We are the only affluent country that deals with this problem. We have mass shootings every single day of the year. Our rates of gun violence are on par with active war zones in third world countries. And yet people like you insist that every sensible suggestion anyone makes to help fix our problem "won't work" despite it clearly working in other countries.

Shove off.

Anonymous said...

And other countries have higher levels of homelessness, mental illness, drug addiction, alcoholism, and the like. Do some have less? Yes. Do some have more? Yes.
Maybe try dealing with some actual facts and numbers.

https://globalnews.ca/news/9357528/canada-homeless-encampments-housing-first-approach/
https://worldpopulationreview.com/country-rankings/depression-rates-by-country
https://worldpopulationreview.com/country-rankings/alcoholism-by-country
https://www.basicplanet.com/top-10-drug-addicted-countries-in-the-world-with-most-drug-use/
https://www.usnews.com/news/best-countries/articles/2016-09-14/the-10-most-depressed-countries
https://worldpopulationreview.com/country-rankings/homelessness-by-country

Shove off

Anonymous said...

https://www.washingtonpost.com/wp-srv/world/suiciderate.html

Why is the US suicide rate 10.1 while Socialized Medicine Countries That Know How To Deal With Mental Illness like Belgium is 18.4, Austria is 13.8, Finland is 16.5. Why aren't people getting help?
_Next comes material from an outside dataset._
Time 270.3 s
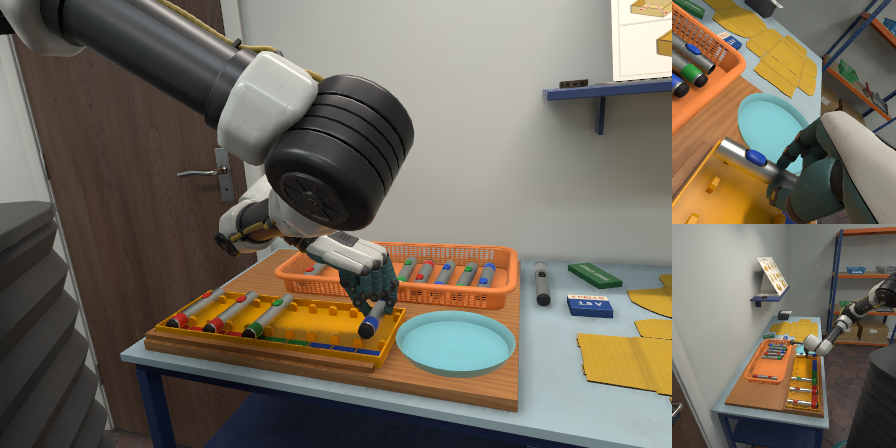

I thought these countries ALL DO IT BETTER? Why is our Abysmal Mental Health System producing a suicide rate equivalent to Canada and Germany?

United States 10.1
Canada 10.2
Germany 10.3
Iceland 10.4
Norway 10.9
Slovak Republic 10.9
Sweden 11.1
Denmark 11.3
New Zealand 11.9
Czech Republic 12.7
Austria 13.8
Poland 13.8
France 14.6
Finland 16.5
Belgium 18.4
Japan 19.4
Hungary 21.0
South Korea 24.7

Anonymous said...

https://www.washingtonpost.com/wp-srv/world/suiciderate.html

G. Verloren said...

I love the bad faith shift from the topic of gun crime to the topic of suicide. We're done here.